Innovation and Collaboration with NCDOT Earn Accolades
/Project ATLAS Uses Geospatial Technology to Deliver Significant Public Benefits
GeoDecisions’ close collaboration with the North Carolina Department of Transportation (NCDOT) has resulted in international recognition for the agency’s outstanding achievement in the use of geospatial technology. The Urban and Regional Information Systems Association (URISA) honored NCDOT’s Project ATLAS with a 2021 Exemplary Systems in Government (ESIG) award. Project ATLAS, which offers a suite of GIS applications and data, won a Distinguished System award in the Enterprise Systems category.
GeoDecisions was a key partner in the design, development, deployment, and user training for Project ATLAS, working hand in hand with the North Carolina Department of Information Technology-Transportation (NCDIT-T) and DOT business experts to deliver the system.

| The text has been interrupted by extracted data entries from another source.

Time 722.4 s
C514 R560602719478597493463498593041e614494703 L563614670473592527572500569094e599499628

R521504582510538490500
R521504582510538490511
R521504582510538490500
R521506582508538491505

ATLAS enables NCDOT to streamline transportation project development using GIS data and applications.
“ATLAS stands for Advancing Transportation through Linkages, Automation, and Screening,” noted LeiLani Paugh, NCDOT’s ATLAS project manager. “As the acronym suggests, the objectives were to create linkages across data silos and systems; to increase efficiency by automating project data, document storage, and program analysis; and to inform scopes, schedules, and budgets through GIS screening of project characteristics and effects.”
Project ATLAS compiles more than 600 GIS layers and provides four web applications for DOT staff, consultants, and external partners. Its Search Tool is a one-stop shop for project development-related GIS data. The Screening Tool allows users to evaluate project study areas. The ATLAS Workbench captures key project information and provides a user-friendly web map. The ATLAS Admin Tool allows for the easy administration of ArcGIS Portal users and groups by NCDOT business owners and enables subject matter experts to update and maintain more than 800 GIS web services and associated metadata.
Since its implementation, ATLAS has decreased the fieldwork required to obtain environmental permits on time for grant-funded broadband transportation projects and improved spatial data quality and availability on behalf of agencies outside of NCDOT. It has also helped identify new technologies and ideas to support NCDOT business units and divisions.
“ATLAS is exemplary,” Paugh said, “because it paired DOT business experts with GIS and IT technical professionals to design a robust suite of GIS enterprise applications and data to support NCDOT operations and business intelligence for years into the future.”
Each year, the URISA ESIG awards program recognizes the effective application of geospatial technologies and data that result in improved government service delivery and increased benefits to citizens. The international competition is open to all public agencies at the local, regional, state/provincial, and federal levels.